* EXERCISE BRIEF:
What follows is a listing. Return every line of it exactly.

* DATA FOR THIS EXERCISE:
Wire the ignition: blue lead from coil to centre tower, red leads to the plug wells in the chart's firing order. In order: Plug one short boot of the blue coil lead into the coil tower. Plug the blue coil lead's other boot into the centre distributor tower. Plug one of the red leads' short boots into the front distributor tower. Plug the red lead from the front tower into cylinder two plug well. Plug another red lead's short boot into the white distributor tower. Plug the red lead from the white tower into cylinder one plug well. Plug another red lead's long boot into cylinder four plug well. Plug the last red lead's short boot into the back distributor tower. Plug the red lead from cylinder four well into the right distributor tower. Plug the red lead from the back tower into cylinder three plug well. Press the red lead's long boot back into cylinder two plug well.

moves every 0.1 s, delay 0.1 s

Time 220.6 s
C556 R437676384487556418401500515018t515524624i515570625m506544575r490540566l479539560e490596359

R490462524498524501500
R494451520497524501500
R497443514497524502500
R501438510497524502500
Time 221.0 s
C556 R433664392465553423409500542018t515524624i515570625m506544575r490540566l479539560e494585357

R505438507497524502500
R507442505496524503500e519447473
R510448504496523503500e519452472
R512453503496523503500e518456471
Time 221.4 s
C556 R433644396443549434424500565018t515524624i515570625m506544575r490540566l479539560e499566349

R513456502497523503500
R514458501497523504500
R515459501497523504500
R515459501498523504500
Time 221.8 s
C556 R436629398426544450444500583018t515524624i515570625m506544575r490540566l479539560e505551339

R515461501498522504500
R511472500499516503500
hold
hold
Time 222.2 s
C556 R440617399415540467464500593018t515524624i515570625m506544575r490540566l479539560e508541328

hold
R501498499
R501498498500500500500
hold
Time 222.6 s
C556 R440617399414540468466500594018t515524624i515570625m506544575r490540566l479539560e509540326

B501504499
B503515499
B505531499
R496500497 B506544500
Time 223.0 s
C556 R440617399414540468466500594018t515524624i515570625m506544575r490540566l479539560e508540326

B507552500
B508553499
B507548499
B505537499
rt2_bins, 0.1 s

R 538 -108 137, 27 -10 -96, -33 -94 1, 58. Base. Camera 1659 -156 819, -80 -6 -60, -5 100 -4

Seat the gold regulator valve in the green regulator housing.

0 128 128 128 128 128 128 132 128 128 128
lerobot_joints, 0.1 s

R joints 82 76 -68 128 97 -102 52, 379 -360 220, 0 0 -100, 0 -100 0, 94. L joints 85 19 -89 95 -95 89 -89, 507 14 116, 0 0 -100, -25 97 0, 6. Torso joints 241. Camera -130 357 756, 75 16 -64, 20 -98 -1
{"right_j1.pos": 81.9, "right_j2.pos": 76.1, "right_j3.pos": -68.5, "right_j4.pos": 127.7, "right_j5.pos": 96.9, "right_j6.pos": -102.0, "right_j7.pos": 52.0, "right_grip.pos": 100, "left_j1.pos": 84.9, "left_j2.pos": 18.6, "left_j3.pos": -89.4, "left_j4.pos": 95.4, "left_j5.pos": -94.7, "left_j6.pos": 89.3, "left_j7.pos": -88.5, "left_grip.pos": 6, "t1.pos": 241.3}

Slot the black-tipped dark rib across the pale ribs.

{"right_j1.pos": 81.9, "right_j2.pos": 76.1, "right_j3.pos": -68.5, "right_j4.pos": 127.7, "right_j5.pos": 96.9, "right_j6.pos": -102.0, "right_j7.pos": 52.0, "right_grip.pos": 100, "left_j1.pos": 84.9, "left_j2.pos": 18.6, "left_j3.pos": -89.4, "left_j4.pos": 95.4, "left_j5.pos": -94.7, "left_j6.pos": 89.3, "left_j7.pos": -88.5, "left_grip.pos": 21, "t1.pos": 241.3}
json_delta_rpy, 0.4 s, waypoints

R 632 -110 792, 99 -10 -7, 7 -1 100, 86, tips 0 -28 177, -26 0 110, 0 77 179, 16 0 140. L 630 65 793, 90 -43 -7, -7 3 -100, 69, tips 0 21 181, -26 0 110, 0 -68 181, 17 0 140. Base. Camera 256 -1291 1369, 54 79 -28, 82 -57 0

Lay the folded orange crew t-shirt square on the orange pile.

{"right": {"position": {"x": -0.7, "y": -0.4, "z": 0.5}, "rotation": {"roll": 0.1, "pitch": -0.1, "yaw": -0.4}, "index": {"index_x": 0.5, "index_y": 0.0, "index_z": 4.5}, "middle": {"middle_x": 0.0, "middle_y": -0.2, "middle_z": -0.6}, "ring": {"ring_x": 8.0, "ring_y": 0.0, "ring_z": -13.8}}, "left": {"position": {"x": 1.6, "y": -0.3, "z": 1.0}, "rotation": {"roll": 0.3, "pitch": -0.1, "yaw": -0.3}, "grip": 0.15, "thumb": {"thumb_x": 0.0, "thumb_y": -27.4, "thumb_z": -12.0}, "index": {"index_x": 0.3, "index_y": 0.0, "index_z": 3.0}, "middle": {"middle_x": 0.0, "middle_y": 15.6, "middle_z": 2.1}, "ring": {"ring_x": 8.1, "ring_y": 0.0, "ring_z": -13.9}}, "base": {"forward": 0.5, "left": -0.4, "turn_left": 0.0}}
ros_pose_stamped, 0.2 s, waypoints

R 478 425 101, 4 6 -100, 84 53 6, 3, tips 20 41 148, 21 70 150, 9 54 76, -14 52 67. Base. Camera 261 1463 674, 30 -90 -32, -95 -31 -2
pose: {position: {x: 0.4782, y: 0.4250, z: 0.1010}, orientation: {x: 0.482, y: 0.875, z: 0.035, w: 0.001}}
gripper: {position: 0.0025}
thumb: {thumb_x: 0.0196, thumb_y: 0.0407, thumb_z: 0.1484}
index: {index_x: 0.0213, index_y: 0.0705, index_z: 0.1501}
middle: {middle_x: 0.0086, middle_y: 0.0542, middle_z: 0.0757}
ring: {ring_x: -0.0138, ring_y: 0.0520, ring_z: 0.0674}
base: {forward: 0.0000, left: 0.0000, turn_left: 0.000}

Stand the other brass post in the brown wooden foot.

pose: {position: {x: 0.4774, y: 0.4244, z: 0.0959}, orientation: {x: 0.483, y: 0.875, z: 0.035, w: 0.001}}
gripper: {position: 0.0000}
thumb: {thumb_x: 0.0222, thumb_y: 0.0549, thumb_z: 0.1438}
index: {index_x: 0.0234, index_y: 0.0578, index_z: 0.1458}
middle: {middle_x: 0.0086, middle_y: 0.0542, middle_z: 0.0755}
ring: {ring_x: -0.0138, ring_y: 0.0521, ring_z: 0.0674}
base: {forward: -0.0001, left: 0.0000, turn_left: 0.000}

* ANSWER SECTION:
Wire the ignition: blue lead from coil to centre tower, red leads to the plug wells in the chart's firing order. In order: Plug one short boot of the blue coil lead into the coil tower. Plug the blue coil lead's other boot into the centre distributor tower. Plug one of the red leads' short boots into the front distributor tower. Plug the red lead from the front tower into cylinder two plug well. Plug another red lead's short boot into the white distributor tower. Plug the red lead from the white tower into cylinder one plug well. Plug another red lead's long boot into cylinder four plug well. Plug the last red lead's short boot into the back distributor tower. Plug the red lead from cylinder four well into the right distributor tower. Plug the red lead from the back tower into cylinder three plug well. Press the red lead's long boot back into cylinder two plug well.

moves every 0.1 s, delay 0.1 s

Time 220.6 s
C556 R437676384487556418401500515018t515524624i515570625m506544575r490540566l479539560e490596359

R490462524498524501500
R494451520497524501500
R497443514497524502500
R501438510497524502500
Time 221.0 s
C556 R433664392465553423409500542018t515524624i515570625m506544575r490540566l479539560e494585357

R505438507497524502500
R507442505496524503500e519447473
R510448504496523503500e519452472
R512453503496523503500e518456471
Time 221.4 s
C556 R433644396443549434424500565018t515524624i515570625m506544575r490540566l479539560e499566349

R513456502497523503500
R514458501497523504500
R515459501497523504500
R515459501498523504500
Time 221.8 s
C556 R436629398426544450444500583018t515524624i515570625m506544575r490540566l479539560e505551339

R515461501498522504500
R511472500499516503500
hold
hold
Time 222.2 s
C556 R440617399415540467464500593018t515524624i515570625m506544575r490540566l479539560e508541328

hold
R501498499
R501498498500500500500
hold
Time 222.6 s
C556 R440617399414540468466500594018t515524624i515570625m506544575r490540566l479539560e509540326

B501504499
B503515499
B505531499
R496500497 B506544500
Time 223.0 s
C556 R440617399414540468466500594018t515524624i515570625m506544575r490540566l479539560e508540326

B507552500
B508553499
B507548499
B505537499
rt2_bins, 0.1 s

R 538 -108 137, 27 -10 -96, -33 -94 1, 58. Base. Camera 1659 -156 819, -80 -6 -60, -5 100 -4

Seat the gold regulator valve in the green regulator housing.

0 128 128 128 128 128 128 132 128 128 128
lerobot_joints, 0.1 s

R joints 82 76 -68 128 97 -102 52, 379 -360 220, 0 0 -100, 0 -100 0, 94. L joints 85 19 -89 95 -95 89 -89, 507 14 116, 0 0 -100, -25 97 0, 6. Torso joints 241. Camera -130 357 756, 75 16 -64, 20 -98 -1
{"right_j1.pos": 81.9, "right_j2.pos": 76.1, "right_j3.pos": -68.5, "right_j4.pos": 127.7, "right_j5.pos": 96.9, "right_j6.pos": -102.0, "right_j7.pos": 52.0, "right_grip.pos": 100, "left_j1.pos": 84.9, "left_j2.pos": 18.6, "left_j3.pos": -89.4, "left_j4.pos": 95.4, "left_j5.pos": -94.7, "left_j6.pos": 89.3, "left_j7.pos": -88.5, "left_grip.pos": 6, "t1.pos": 241.3}

Slot the black-tipped dark rib across the pale ribs.

{"right_j1.pos": 81.9, "right_j2.pos": 76.1, "right_j3.pos": -68.5, "right_j4.pos": 127.7, "right_j5.pos": 96.9, "right_j6.pos": -102.0, "right_j7.pos": 52.0, "right_grip.pos": 100, "left_j1.pos": 84.9, "left_j2.pos": 18.6, "left_j3.pos": -89.4, "left_j4.pos": 95.4, "left_j5.pos": -94.7, "left_j6.pos": 89.3, "left_j7.pos": -88.5, "left_grip.pos": 21, "t1.pos": 241.3}
json_delta_rpy, 0.4 s, waypoints

R 632 -110 792, 99 -10 -7, 7 -1 100, 86, tips 0 -28 177, -26 0 110, 0 77 179, 16 0 140. L 630 65 793, 90 -43 -7, -7 3 -100, 69, tips 0 21 181, -26 0 110, 0 -68 181, 17 0 140. Base. Camera 256 -1291 1369, 54 79 -28, 82 -57 0

Lay the folded orange crew t-shirt square on the orange pile.

{"right": {"position": {"x": -0.7, "y": -0.4, "z": 0.5}, "rotation": {"roll": 0.1, "pitch": -0.1, "yaw": -0.4}, "index": {"index_x": 0.5, "index_y": 0.0, "index_z": 4.5}, "middle": {"middle_x": 0.0, "middle_y": -0.2, "middle_z": -0.6}, "ring": {"ring_x": 8.0, "ring_y": 0.0, "ring_z": -13.8}}, "left": {"position": {"x": 1.6, "y": -0.3, "z": 1.0}, "rotation": {"roll": 0.3, "pitch": -0.1, "yaw": -0.3}, "grip": 0.15, "thumb": {"thumb_x": 0.0, "thumb_y": -27.4, "thumb_z": -12.0}, "index": {"index_x": 0.3, "index_y": 0.0, "index_z": 3.0}, "middle": {"middle_x": 0.0, "middle_y": 15.6, "middle_z": 2.1}, "ring": {"ring_x": 8.1, "ring_y": 0.0, "ring_z": -13.9}}, "base": {"forward": 0.5, "left": -0.4, "turn_left": 0.0}}
ros_pose_stamped, 0.2 s, waypoints

R 478 425 101, 4 6 -100, 84 53 6, 3, tips 20 41 148, 21 70 150, 9 54 76, -14 52 67. Base. Camera 261 1463 674, 30 -90 -32, -95 -31 -2
pose: {position: {x: 0.4782, y: 0.4250, z: 0.1010}, orientation: {x: 0.482, y: 0.875, z: 0.035, w: 0.001}}
gripper: {position: 0.0025}
thumb: {thumb_x: 0.0196, thumb_y: 0.0407, thumb_z: 0.1484}
index: {index_x: 0.0213, index_y: 0.0705, index_z: 0.1501}
middle: {middle_x: 0.0086, middle_y: 0.0542, middle_z: 0.0757}
ring: {ring_x: -0.0138, ring_y: 0.0520, ring_z: 0.0674}
base: {forward: 0.0000, left: 0.0000, turn_left: 0.000}

Stand the other brass post in the brown wooden foot.

pose: {position: {x: 0.4774, y: 0.4244, z: 0.0959}, orientation: {x: 0.483, y: 0.875, z: 0.035, w: 0.001}}
gripper: {position: 0.0000}
thumb: {thumb_x: 0.0222, thumb_y: 0.0549, thumb_z: 0.1438}
index: {index_x: 0.0234, index_y: 0.0578, index_z: 0.1458}
middle: {middle_x: 0.0086, middle_y: 0.0542, middle_z: 0.0755}
ring: {ring_x: -0.0138, ring_y: 0.0521, ring_z: 0.0674}
base: {forward: -0.0001, left: 0.0000, turn_left: 0.000}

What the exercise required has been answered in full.